Browsing services, press Ctrl-C to exit...
Service THETAYL00105377._osc._tcp.local. of type _osc._tcp.local. state changed: ServiceStateChange.Added
Address: 192.168.2.101:80
Weight: 0, priority: 0
Server: THETAYL00105377.local.
No properties
Once you find the IP address, you must modify the constant in views.py
. In actual use, you can include discovery into your Django project or assign static IP addresses to the THETA hardware ID with your Wi-Fi router.
Run Django Server
(myvenv) $ python manage.py runserver
....
July 19, 2019 - 21:52:22
Django version 2.2.3, using settings 'shell.settings'
Starting development server at http://127.0.0.1:8000/
Quit the server with CONTROL-C.
Connect Browser
Open browser to localhost:8000
Clicking on one of the commands will show the HTTP response in the browser.
The image listing is basic right now.
You can preview the images directly on the camera before downloading the THETA images from the camera to your local system. The images are previewed in equirectangular.
Images are copied from the camera to your local machine. The original image remains on your camera. The interface is minimal.
Images are stored in project_home/media
Code Explanation
GET
The THETA API is run through an HTTP request using Python requests. To use client mode, you must also use Digest Authentication. The print statement is only for debugging purposes. You can delete it.
THETA_IP = '192.168.2.101'
THETA_ID = 'THETAYL00105377'
THETA_PASSWORD = '00105377' # default password. may have been changed
THETA_URL = f'http://{THETA_IP}/osc/'
def info(request):
url = f"{THETA_URL}info"
resp = requests.get(url, auth=(HTTPDigestAuth(THETA_ID, THETA_PASSWORD)))
data = resp.json()
print(data)
return render(request, 'commandhome.html', {'data': data})
POST
A simple post command is almost identical to the GET command.
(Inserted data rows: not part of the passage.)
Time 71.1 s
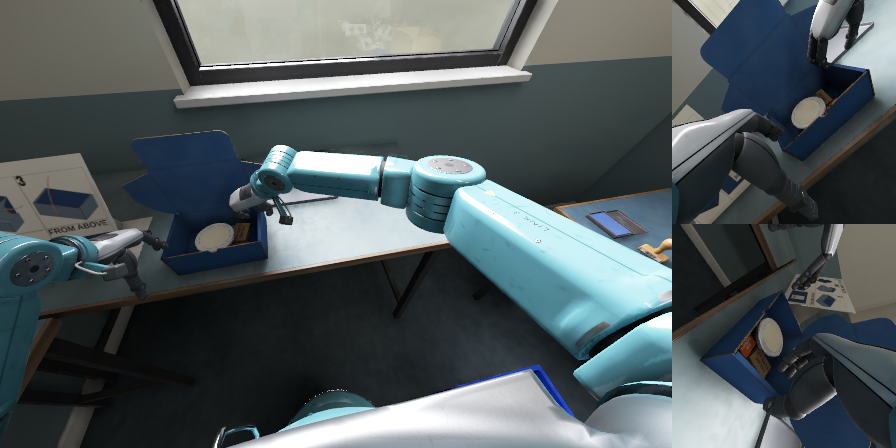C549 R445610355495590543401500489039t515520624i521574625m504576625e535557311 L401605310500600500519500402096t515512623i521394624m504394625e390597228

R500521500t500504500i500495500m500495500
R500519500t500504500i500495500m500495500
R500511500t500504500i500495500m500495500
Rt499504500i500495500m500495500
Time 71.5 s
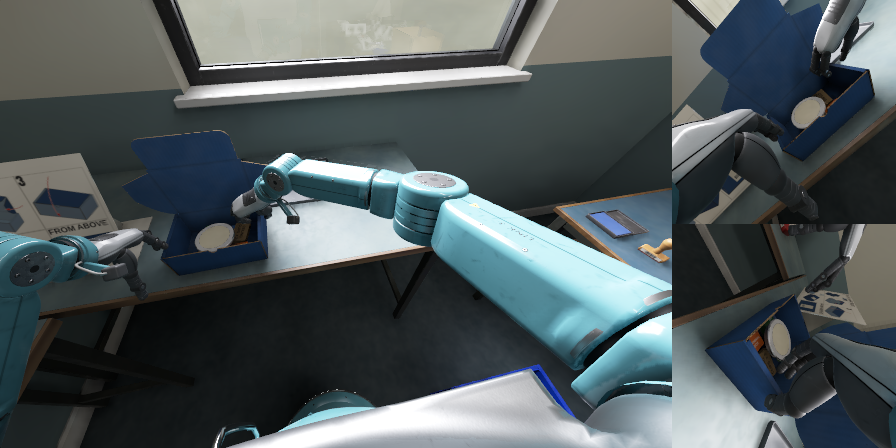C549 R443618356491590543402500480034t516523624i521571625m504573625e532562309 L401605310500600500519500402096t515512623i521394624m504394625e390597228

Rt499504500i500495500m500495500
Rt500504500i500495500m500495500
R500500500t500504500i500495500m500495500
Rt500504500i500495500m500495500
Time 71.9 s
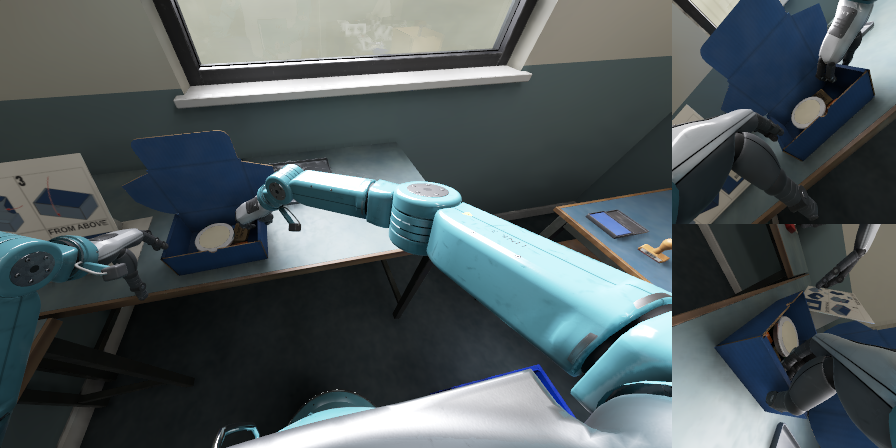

Note that the third parameter of render
is a Python dictionary.
def state(request):
url = f"{THETA_URL}state"
resp = requests.post(url, auth=(HTTPDigestAuth(THETA_ID, THETA_PASSWORD)))
data = resp.json()
print(data)
return render(request, 'commandhome.html', {'data': data})
Accessing data from HTML
In both examples, you can access the data
value inside of your HTML with a simple for loop.
In commandhome.html
<table>
{% for key, values in data.items %}
<tr>
<td>{{key}}</td>
<td>{{values}}</td>
</tr>
{% endfor %}
</table>
Take Picture Using POST and commands/execute
The basic format for most osc commands is osc/commands/execute
. You then pass the specific command as a JSON payload like this: {"name": "camera.takePicture"}
def take_picture(request):
url = f"{THETA_URL}commands/execute"
payload = {"name": "camera.takePicture"}
resp = requests.post(
url,
json=payload,
auth=(HTTPDigestAuth(THETA_ID, THETA_PASSWORD)))
data = resp.json()
pprint.pprint(data)
return render(request, 'commandhome.html', {'data': data})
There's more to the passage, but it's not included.